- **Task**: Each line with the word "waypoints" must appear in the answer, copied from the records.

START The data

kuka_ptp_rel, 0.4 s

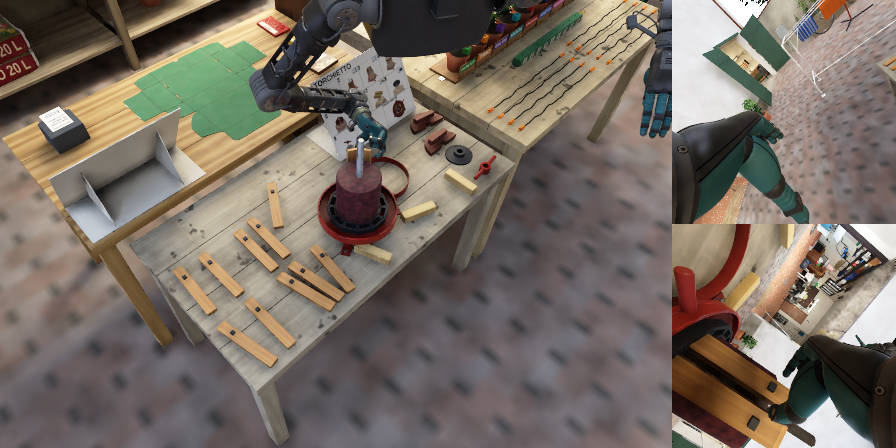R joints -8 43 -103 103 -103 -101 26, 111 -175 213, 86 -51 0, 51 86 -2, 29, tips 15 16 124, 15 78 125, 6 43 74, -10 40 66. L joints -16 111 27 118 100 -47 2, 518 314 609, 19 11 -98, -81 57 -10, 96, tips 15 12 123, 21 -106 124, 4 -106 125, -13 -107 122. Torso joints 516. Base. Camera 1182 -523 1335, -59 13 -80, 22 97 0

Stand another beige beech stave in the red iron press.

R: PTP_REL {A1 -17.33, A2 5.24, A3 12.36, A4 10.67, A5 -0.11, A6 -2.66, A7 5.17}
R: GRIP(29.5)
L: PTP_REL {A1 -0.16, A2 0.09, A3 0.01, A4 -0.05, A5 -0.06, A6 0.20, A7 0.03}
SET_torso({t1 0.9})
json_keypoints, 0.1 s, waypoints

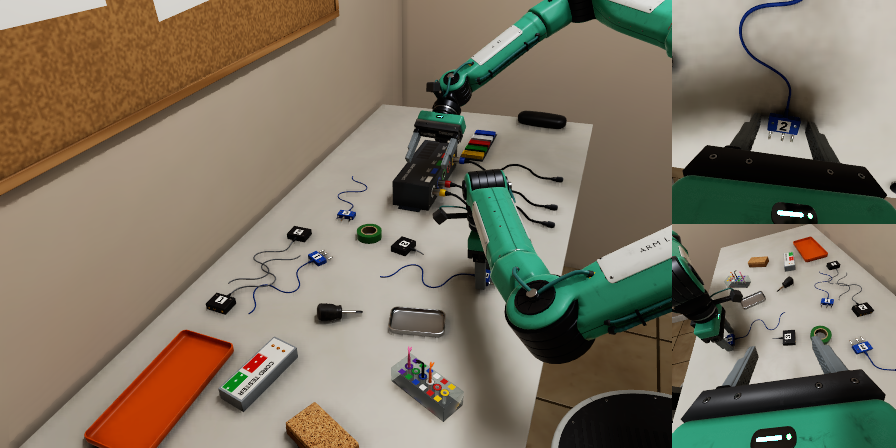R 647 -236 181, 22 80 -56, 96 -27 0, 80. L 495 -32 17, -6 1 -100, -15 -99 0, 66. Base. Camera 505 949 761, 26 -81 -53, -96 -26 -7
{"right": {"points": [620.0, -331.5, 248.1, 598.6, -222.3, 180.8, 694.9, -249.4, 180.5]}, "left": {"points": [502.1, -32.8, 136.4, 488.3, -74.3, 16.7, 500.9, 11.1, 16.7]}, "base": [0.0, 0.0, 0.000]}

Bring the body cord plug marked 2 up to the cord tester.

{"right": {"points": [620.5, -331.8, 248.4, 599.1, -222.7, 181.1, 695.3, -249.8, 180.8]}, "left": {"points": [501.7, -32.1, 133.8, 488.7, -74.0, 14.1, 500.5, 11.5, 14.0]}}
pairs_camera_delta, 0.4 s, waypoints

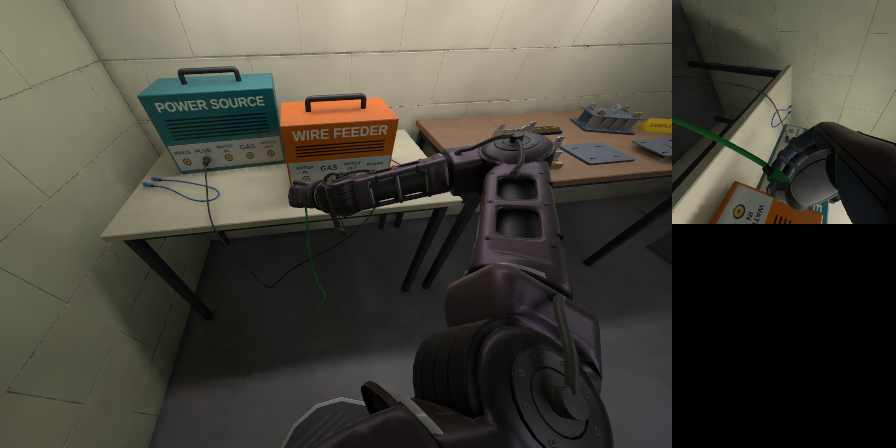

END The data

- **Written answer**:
json_keypoints, 0.1 s, waypoints
pairs_camera_delta, 0.4 s, waypoints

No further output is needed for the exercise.